Once you have selected which album you want to edit, just drag it over to the far left window to add galleries via the drag and drop method.
This allows you to edit existing tags, re-name tags, delete tags and also edit the tags’ slug (the way it will be written into the page’s URL). For example: if you had tagged an image as “Family Vacations”, the slug could be specified as family-vacations. Choosing your slugs wisely makes you site more “search friendly”.
This is where you go to control the following settings:
Thumbnails: Here you can set the dimensions and the quality of your galleries’ thumbnails. Just be sure to go to Manage Galleries > Select a gallery > Actions and select “Create New Thumbnails” after you do this.
Images: Here you can edit your images’ size, quality, enable caching of images when someone browses a gallery and also clear the cache folder in case you change certain image settings.
Gallery: You can set a large array of options for your galleries here. Deactivate a gallery page’s link, set the number of images per page, set the number of image columns, integrate Slideshow settings, choose to show either a slideshow or a list of thumbnails, simply show the imagebrowser, add hidden images, enable Ajax pagination and choose Sort options.
To see what the Lightbox effect is go here and select one of the images.
Watermark: Here you can edit your settings for displaying watermarks such as whether yo want to use an image or text to protect your images from theft.
Slideshow: Set your slideshows’ appearance. Note: you will need to download an auxiliary plugin named JW Image Rotator to get the slideshows to function.
Style allows you to choose from 7 different stylesheets for your Album and Gallery displays as well as customize the CSS to suit your site’s look and layout. The available readymade styles aren’t radically different from each other, but here is a series of screenshots with the various choices in effect.

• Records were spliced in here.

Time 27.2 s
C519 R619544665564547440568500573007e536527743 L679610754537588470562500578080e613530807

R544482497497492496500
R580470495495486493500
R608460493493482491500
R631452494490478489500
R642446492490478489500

Not stunningly different in appearance I know, but, look at things this way. You can select a style, customize it any way you like via CSS and then, if things get hairy, you can always select another style to revert your design to something similar to its original state.
8. Set Up:
This page gets a little lost in translation for me. One would expect it to contain info about folders and ports and such but this is actually where you go to fully remove any images/galleries/album info from your database. That first line you see:
“You don’t like NextGEN Gallery ?” always reminds me that awkward moment when you have to tell your mother-in-law “No thanks” when offered a helping of her special “Spam ‘n Cheezwiz Surprise”. I wish this section was called “Uninstall” instead.

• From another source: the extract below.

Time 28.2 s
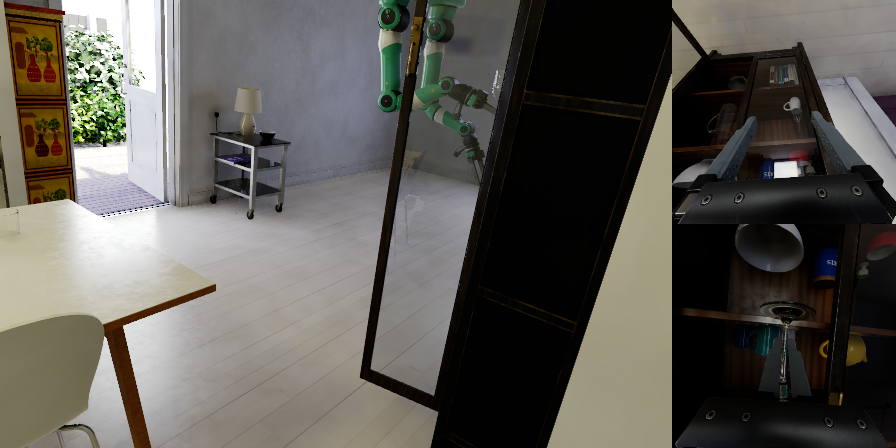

This is a nice touch. If you run a site that has several administrators/editors/contributors (the basic WordPress roles), this is where you can assign different levels of access to the NextGen galleries for different people.
Here’s where the credits roll. If you are burning with desire to see who contributed to this plugin’s development and/or economic survival, then this is the section for you. And, if you find NextGen so fabulous that you want to throw some cash their way, there’s a “Make a Donation” button right under the heading “How to Support?”.